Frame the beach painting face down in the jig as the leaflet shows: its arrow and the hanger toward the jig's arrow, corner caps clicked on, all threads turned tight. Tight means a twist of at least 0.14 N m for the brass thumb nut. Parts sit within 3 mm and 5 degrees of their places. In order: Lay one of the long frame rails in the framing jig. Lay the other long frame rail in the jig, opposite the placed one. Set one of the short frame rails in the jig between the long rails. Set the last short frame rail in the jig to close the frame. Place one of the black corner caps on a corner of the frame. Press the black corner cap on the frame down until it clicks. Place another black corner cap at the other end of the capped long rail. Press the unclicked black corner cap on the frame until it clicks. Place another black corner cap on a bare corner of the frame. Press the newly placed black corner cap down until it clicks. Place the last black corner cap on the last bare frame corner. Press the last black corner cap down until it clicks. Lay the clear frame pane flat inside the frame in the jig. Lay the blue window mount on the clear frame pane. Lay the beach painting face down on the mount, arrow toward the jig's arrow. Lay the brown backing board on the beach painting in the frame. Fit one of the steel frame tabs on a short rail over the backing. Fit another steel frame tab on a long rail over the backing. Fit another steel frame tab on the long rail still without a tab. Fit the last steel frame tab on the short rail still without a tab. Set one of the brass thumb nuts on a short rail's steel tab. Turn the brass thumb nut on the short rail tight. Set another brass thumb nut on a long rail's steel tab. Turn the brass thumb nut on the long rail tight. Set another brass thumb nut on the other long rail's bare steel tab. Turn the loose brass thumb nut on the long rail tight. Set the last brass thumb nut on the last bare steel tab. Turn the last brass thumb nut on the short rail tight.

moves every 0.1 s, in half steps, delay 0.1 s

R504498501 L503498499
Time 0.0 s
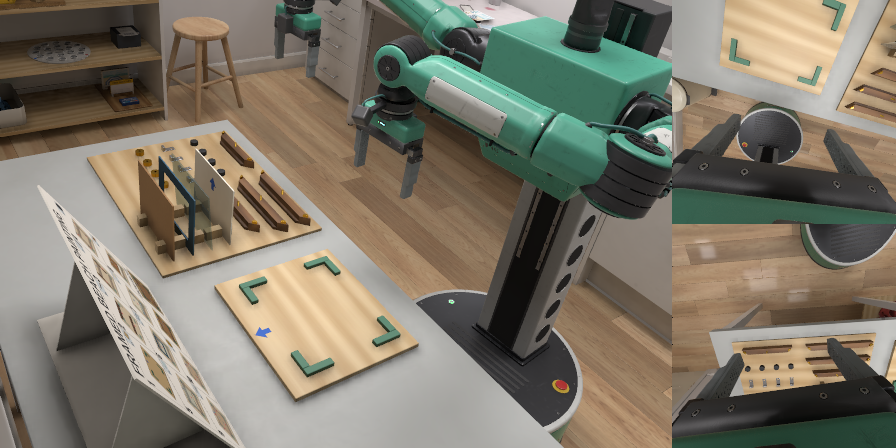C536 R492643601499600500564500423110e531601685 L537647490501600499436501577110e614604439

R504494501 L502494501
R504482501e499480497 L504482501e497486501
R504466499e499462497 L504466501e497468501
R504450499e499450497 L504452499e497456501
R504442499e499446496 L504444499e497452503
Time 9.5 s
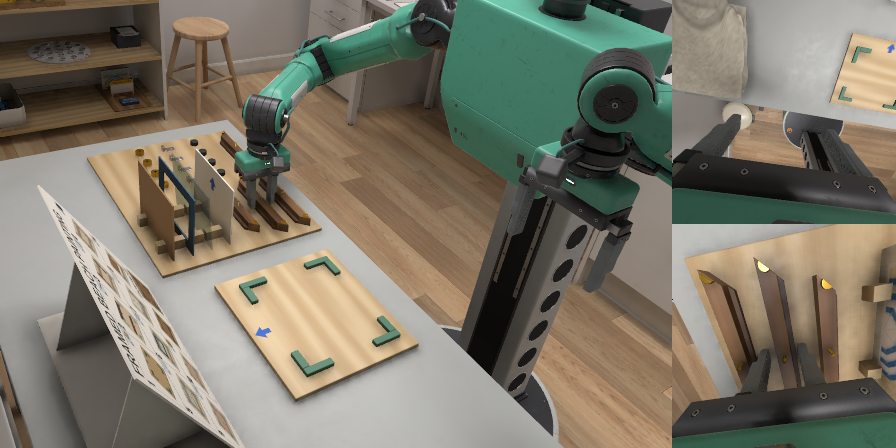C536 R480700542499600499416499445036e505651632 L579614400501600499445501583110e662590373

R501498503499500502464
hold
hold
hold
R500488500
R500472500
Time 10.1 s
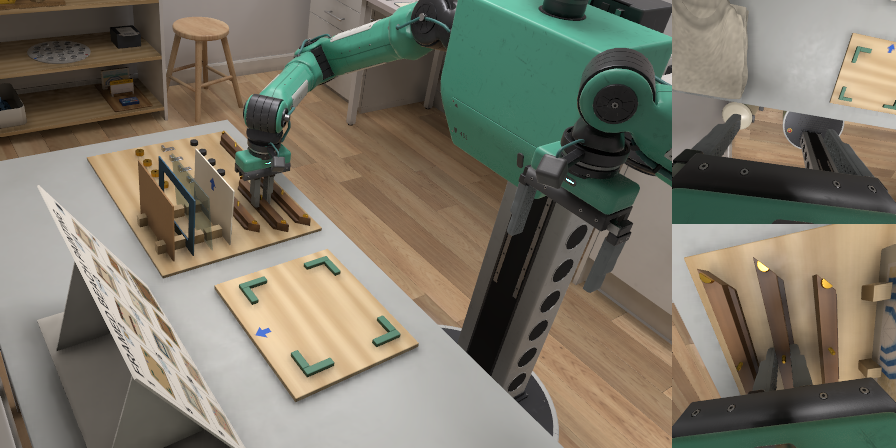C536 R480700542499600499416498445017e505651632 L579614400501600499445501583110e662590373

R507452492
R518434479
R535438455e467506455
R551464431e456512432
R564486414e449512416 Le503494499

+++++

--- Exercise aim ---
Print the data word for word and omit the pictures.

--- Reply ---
Frame the beach painting face down in the jig as the leaflet shows: its arrow and the hanger toward the jig's arrow, corner caps clicked on, all threads turned tight. Tight means a twist of at least 0.14 N m for the brass thumb nut. Parts sit within 3 mm and 5 degrees of their places. In order: Lay one of the long frame rails in the framing jig. Lay the other long frame rail in the jig, opposite the placed one. Set one of the short frame rails in the jig between the long rails. Set the last short frame rail in the jig to close the frame. Place one of the black corner caps on a corner of the frame. Press the black corner cap on the frame down until it clicks. Place another black corner cap at the other end of the capped long rail. Press the unclicked black corner cap on the frame until it clicks. Place another black corner cap on a bare corner of the frame. Press the newly placed black corner cap down until it clicks. Place the last black corner cap on the last bare frame corner. Press the last black corner cap down until it clicks. Lay the clear frame pane flat inside the frame in the jig. Lay the blue window mount on the clear frame pane. Lay the beach painting face down on the mount, arrow toward the jig's arrow. Lay the brown backing board on the beach painting in the frame. Fit one of the steel frame tabs on a short rail over the backing. Fit another steel frame tab on a long rail over the backing. Fit another steel frame tab on the long rail still without a tab. Fit the last steel frame tab on the short rail still without a tab. Set one of the brass thumb nuts on a short rail's steel tab. Turn the brass thumb nut on the short rail tight. Set another brass thumb nut on a long rail's steel tab. Turn the brass thumb nut on the long rail tight. Set another brass thumb nut on the other long rail's bare steel tab. Turn the loose brass thumb nut on the long rail tight. Set the last brass thumb nut on the last bare steel tab. Turn the last brass thumb nut on the short rail tight.

moves every 0.1 s, in half steps, delay 0.1 s

R504498501 L503498499
Time 0.0 s
C536 R492643601499600500564500423110e531601685 L537647490501600499436501577110e614604439

R504494501 L502494501
R504482501e499480497 L504482501e497486501
R504466499e499462497 L504466501e497468501
R504450499e499450497 L504452499e497456501
R504442499e499446496 L504444499e497452503
Time 9.5 s
C536 R480700542499600499416499445036e505651632 L579614400501600499445501583110e662590373

R501498503499500502464
hold
hold
hold
R500488500
R500472500
Time 10.1 s
C536 R480700542499600499416498445017e505651632 L579614400501600499445501583110e662590373

R507452492
R518434479
R535438455e467506455
R551464431e456512432
R564486414e449512416 Le503494499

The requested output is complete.